If you think of this a bit, it’ll be clear that working with creating small specific problem solution tidbits is much more helpful for attracting listeners than conceptualizing it from the other end as a compilation of all those aspects that can be learned from your project.
There’s a saying in video editing: You have to kill your darlings. It means that the editor has a great shot in his or her footage but if the shot doesn’t fit the story, it needs to go.
So if you’re working on communications material for a project and you want to stand a chance for impact, forget about showing all your project results and start from specific aspects you have to offer to potential listeners. You need to think of these people and what they will need, not only what you have to offer. Then package it bit by bit, and deliver it package by package, so that everyone can take the small package he or she wants. Not a big box.
The darling you need to kill in terms of the example with case studies is your great solution to a problem that unfortunately no one in your identified target group has. You cannot expect masses of people tuning in if you don’t cater to their needs. The great problem solution needs to go.
Needless to say, the brand new idea (pun intended) to have the project mentioned as much as possible won’t help with providing purpose-driven content. You’ll need to trust that you’ll be recognized much more when your content finds great circulation as when you constantly repeat your name.
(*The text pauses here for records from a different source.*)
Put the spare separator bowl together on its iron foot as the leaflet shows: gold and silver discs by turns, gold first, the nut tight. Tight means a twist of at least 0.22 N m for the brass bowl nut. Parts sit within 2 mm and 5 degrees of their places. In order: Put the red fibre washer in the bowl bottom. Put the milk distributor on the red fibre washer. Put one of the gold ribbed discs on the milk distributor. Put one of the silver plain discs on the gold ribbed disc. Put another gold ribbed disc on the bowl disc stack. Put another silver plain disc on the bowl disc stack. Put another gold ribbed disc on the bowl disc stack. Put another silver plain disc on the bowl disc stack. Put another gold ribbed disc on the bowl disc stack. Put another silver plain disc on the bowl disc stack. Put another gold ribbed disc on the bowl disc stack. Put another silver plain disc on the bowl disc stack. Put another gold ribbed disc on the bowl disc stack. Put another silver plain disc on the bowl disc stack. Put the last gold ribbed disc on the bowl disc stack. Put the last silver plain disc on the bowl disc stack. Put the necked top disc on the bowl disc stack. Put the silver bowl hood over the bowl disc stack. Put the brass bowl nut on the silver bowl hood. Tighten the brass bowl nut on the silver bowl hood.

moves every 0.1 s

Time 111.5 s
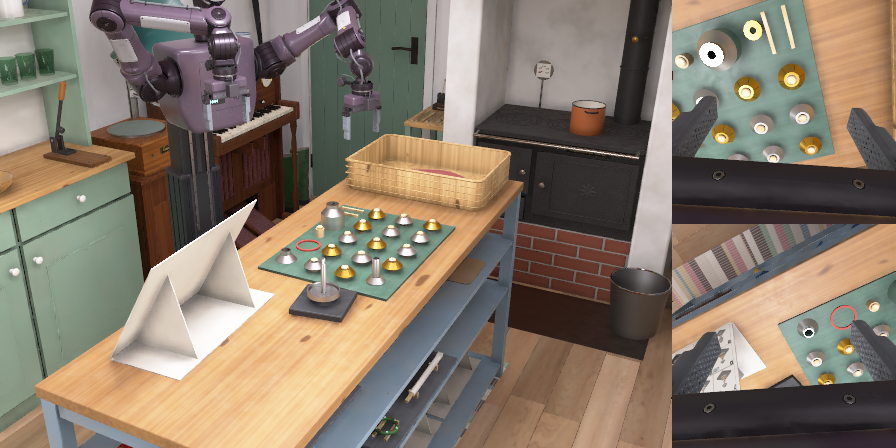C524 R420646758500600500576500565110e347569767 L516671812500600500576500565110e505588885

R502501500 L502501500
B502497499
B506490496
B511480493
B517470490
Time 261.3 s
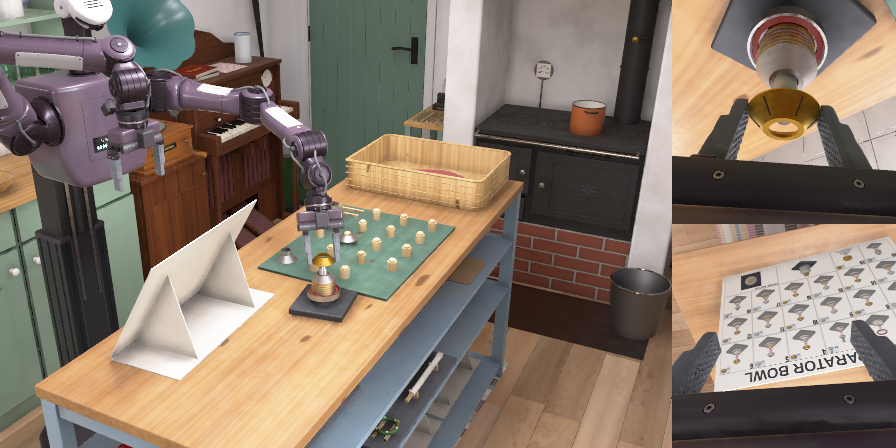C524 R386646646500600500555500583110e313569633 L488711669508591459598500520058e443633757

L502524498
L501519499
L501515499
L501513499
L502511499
Digital people want to be served canapes of exactly fitting and needed information
Now, you might have realized, there is one important caveat hidden in the above. It relates to the good old question ‘What is it exactly that your target group wants to hear?’ Let’s say from the experience of your five-year project that’s about to conclude.
To answer this is quite easy. You’ll never know unless you do some research. You don’t have to survey thousands of people, a small qualitative sample usually does the trick if you choose the participants representatively. The results are probably not conclusive in the sense that you could be sure your next video will definitely be a great hit or get you lots of requests for more information. But at least, it’ll tell you rather quickly when something is unlikely to become successful. And that is quite a lot, much more actually than when you go just with your assumptions about your target group. Everybody believes they definitely know their target group, after all, it’s their industry. — It never works!
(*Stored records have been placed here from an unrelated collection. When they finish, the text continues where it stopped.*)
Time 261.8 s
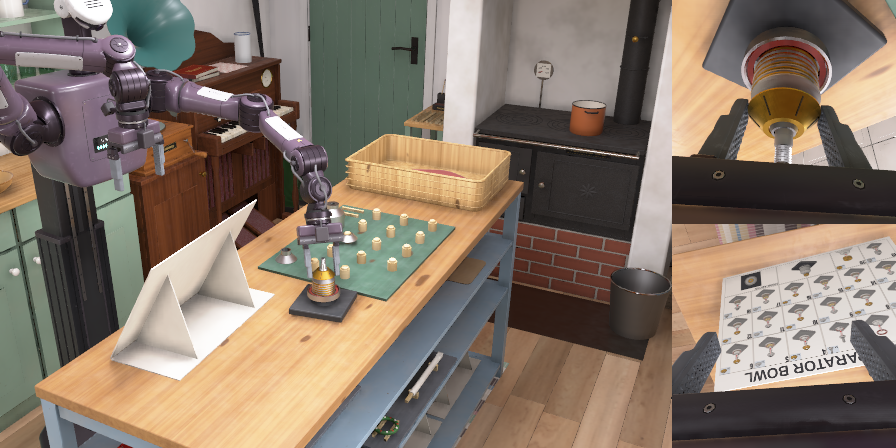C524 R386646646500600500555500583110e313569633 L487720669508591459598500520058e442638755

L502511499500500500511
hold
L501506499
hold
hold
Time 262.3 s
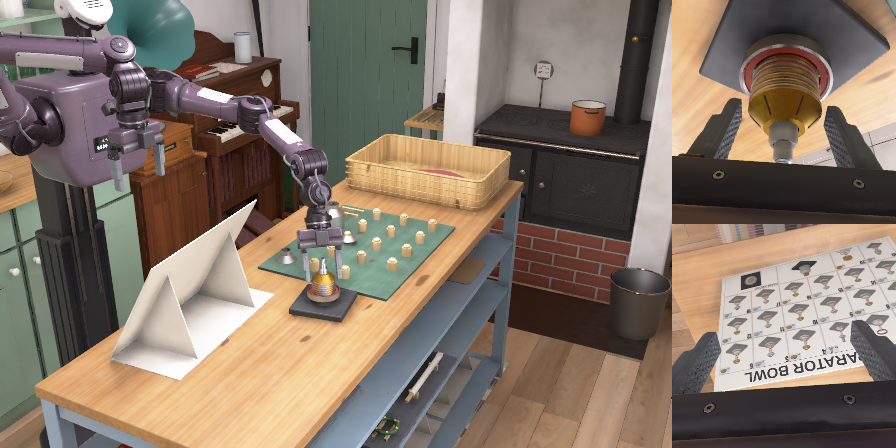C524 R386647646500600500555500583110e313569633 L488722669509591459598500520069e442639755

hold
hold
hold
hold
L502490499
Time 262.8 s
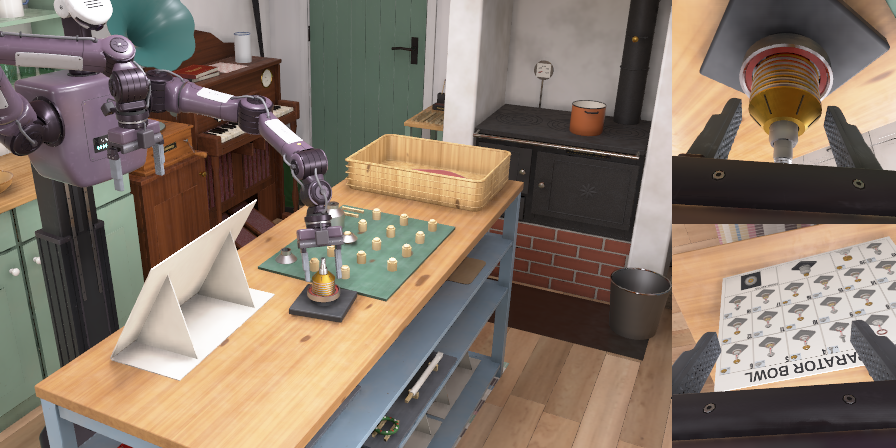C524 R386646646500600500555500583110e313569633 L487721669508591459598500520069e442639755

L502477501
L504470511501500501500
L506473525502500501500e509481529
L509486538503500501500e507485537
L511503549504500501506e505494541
So it is better to generate data to show if the conceived product stands chance for success, we then develop the product. And by setting clear and specific goals, it is easier to be productive with the communications materials, impact and purpose both has become achievable.
Plan as needed
As communications professionals know, minor projects don’t need much planning. For a small project highlighting the importance of an impact that came out in one of your case studies, you might only need a couple of sentences and some variations of it and some visuals to go with it.
For bigger projects though, there needs to be purposeful planning to ensure their success. To come up with an FAQ is a good idea, but to base it on real research with your potential readers is an even better idea. Just like doing some A/B testing in terms of which headlines or thumbnails will work.
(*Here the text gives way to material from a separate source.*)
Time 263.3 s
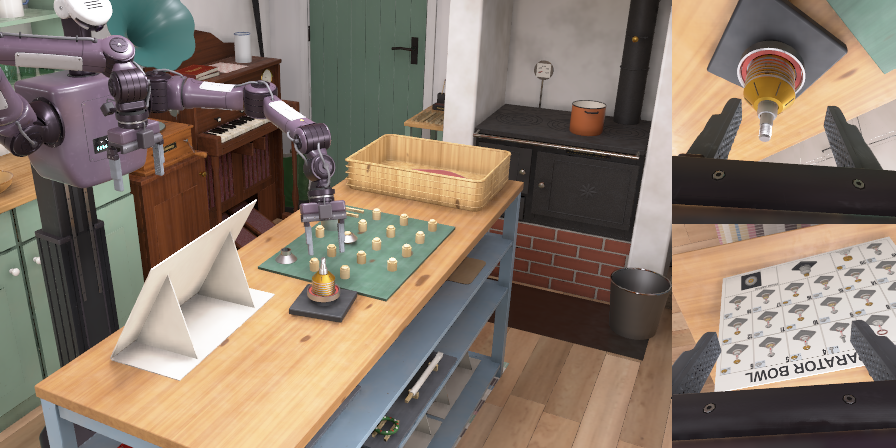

In the end, it boils down to convincing the client to be as diligent with their communications work as they are with what they consider the project’s core business. The same goes for the purpose. Both need to be clearly defined, paired with the capacity to put them easily into operation.
For me to be productive and satisfied with my work, I need to deprioritize issues that didn’t help to attain the intended purpose in the past. The more I can convince my clients of this productivity feedback loop, the better the outcomes.